I think the answer is "studio lights",and not multi-speedlights. As to which kind of studio lights, there are hot lights which I am not advocating for most people, and flash systems of either monolight style, like Alien Bees or Elinchrome or White Lightning or the new and inexpensive JTL Systems monolights (and many other brands too), or the older style which is often called box-and-cable. I grew up using box-and-cable systems,and I actually prefer them over monolights for many reasons, but I honestly think that owning three "real" studio light units is important if you wanna' get into studio lighting effects. And I think that,especially for beginners, they NEED the help that modelling lights provide. Learning how to establish successful lighting patterns is one hell of a lot easier if you can acually SEE what you are doing, as you position the lights and then refine their positions. With modelling lights, you get a decent representation of the effect; with multi-speedlight shooting, you're shooting blind...you're shooting without being able to see what the light is doing to your subject. Shooting without seeing what the light is doing to one's subject is generally considered bad practice. Electronic flash gives tremendous output per dollar spent as long as the dollars are spent on conventional studio flash equipment like Alien Bees lights, or Speedotron Brown Line, but $350 speedlights that give off 80 watt-seconds of power are not a good deal.

3 comments:

ChokeAsians said...

I shoot interiors of homes. My goal is not to achieve "Architectural Digest" quality, but to achieve around 400% more quality than can be achieved by a prosumer camera with a single camera mounted flash. I need rapid set-up and tear down. I need portability. And I need to locate lights in tight spaces that a conventional set-up would not fit into. Using a Nikon D200 with 3 to 4 SB-800's in a given scene (sometimes up to 6 if there are distant backgrounds) is simple, quick and reliable, allowing me to shoot three homes a day. My clients are amazed at the results. So, there is a niche for the CLS, or alternatively, an array of SB-800's fired through PW's, depending on conditions.
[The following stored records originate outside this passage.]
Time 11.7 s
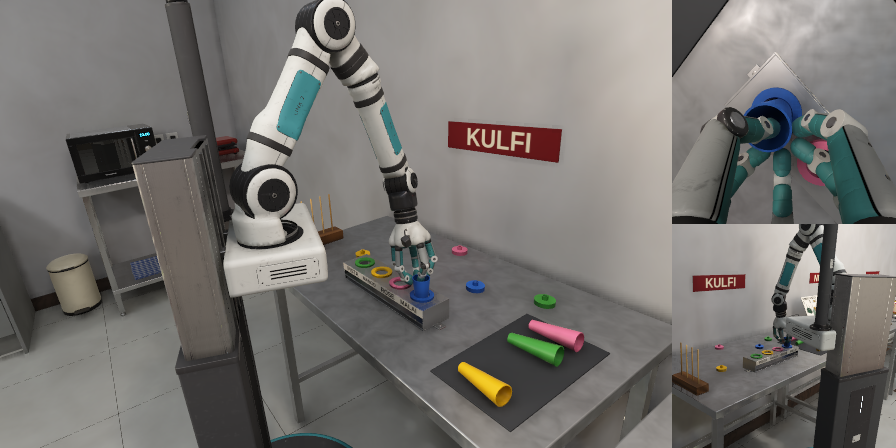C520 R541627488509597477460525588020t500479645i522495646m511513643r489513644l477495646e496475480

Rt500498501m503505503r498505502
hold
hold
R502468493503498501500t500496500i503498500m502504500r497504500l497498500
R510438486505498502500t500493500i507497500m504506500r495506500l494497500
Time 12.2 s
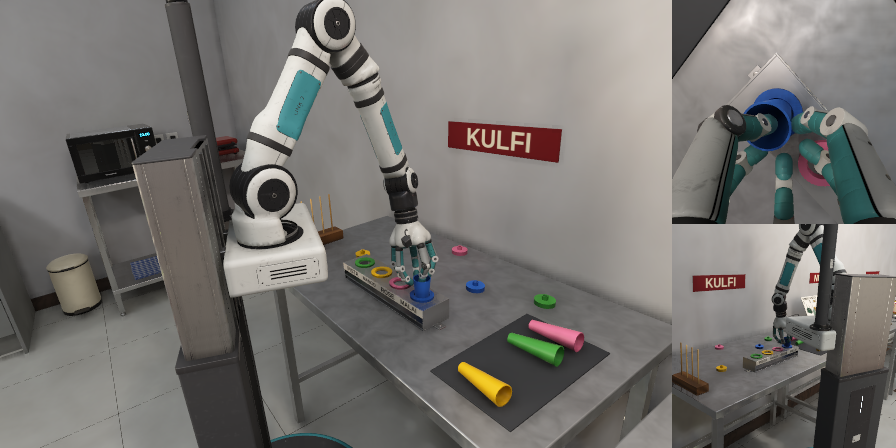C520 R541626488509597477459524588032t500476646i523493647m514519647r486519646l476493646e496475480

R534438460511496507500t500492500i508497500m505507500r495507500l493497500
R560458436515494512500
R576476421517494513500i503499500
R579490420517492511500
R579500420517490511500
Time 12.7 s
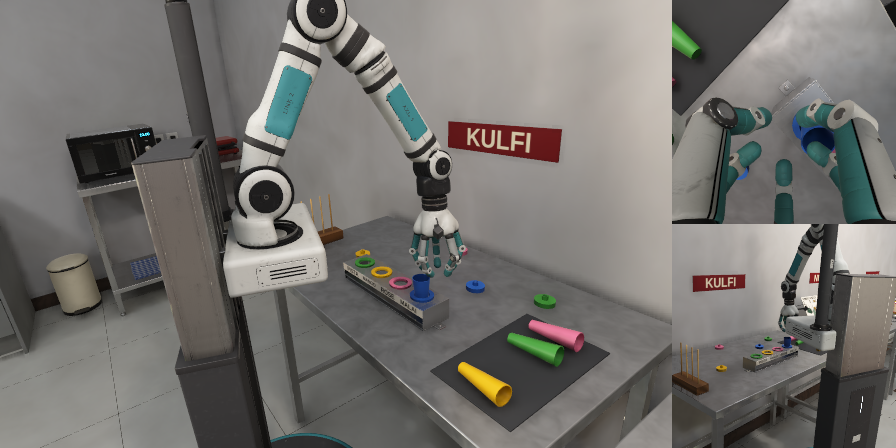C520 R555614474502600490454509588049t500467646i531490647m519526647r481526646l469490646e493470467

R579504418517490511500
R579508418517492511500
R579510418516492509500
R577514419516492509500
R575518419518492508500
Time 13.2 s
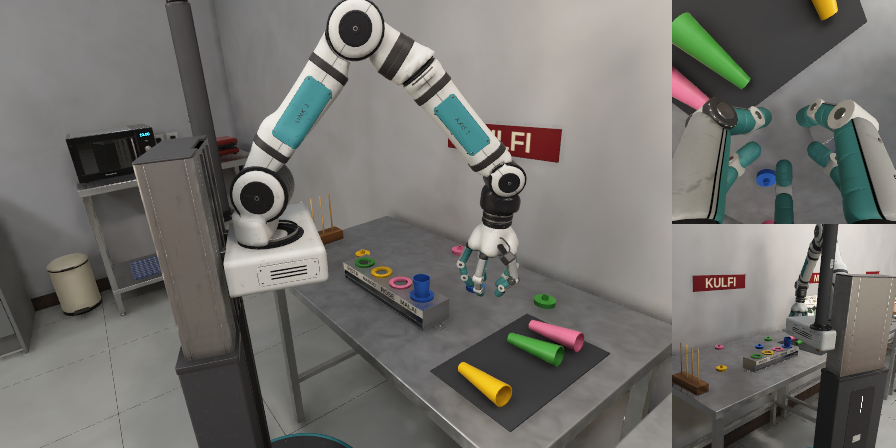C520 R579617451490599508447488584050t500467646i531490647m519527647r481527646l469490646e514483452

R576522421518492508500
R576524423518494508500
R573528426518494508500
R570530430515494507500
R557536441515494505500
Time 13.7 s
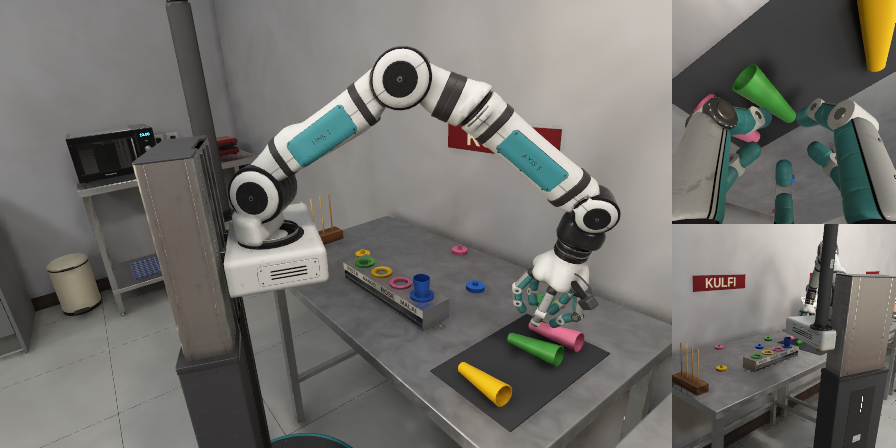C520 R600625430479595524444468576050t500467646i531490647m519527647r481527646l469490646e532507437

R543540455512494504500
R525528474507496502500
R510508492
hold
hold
Further, in recent years and months useful flash-mounted light modifiers have come to market, as well as clever "strobist" ideas to modify SB-800 light. The bottom line is get in, get good shots that blow away your competitors, get out, make money.

* * * said...

I can understand what you say. Now, what if you shoot outdoors? If you don't have a high budget, I think that perhaps having multiple speedlights would be better than studio flashes, since they're simple to use outdoors and you can also use them in the studio or any interior or whatever... so, even if it does take longer to learn about lighting with the speedlights, in some cases it is quite suitable I think. Also, you don't have to shell out extra money for a photometer.

Would love to know what you think.

Cheers.

Alberto said...

im starting up. a debating what type of lighting to get for a small indoor studio.. i like the idea of continuous lighting...

any advice on some good, but reasonably priced lights? opinions on fluorescent lighting?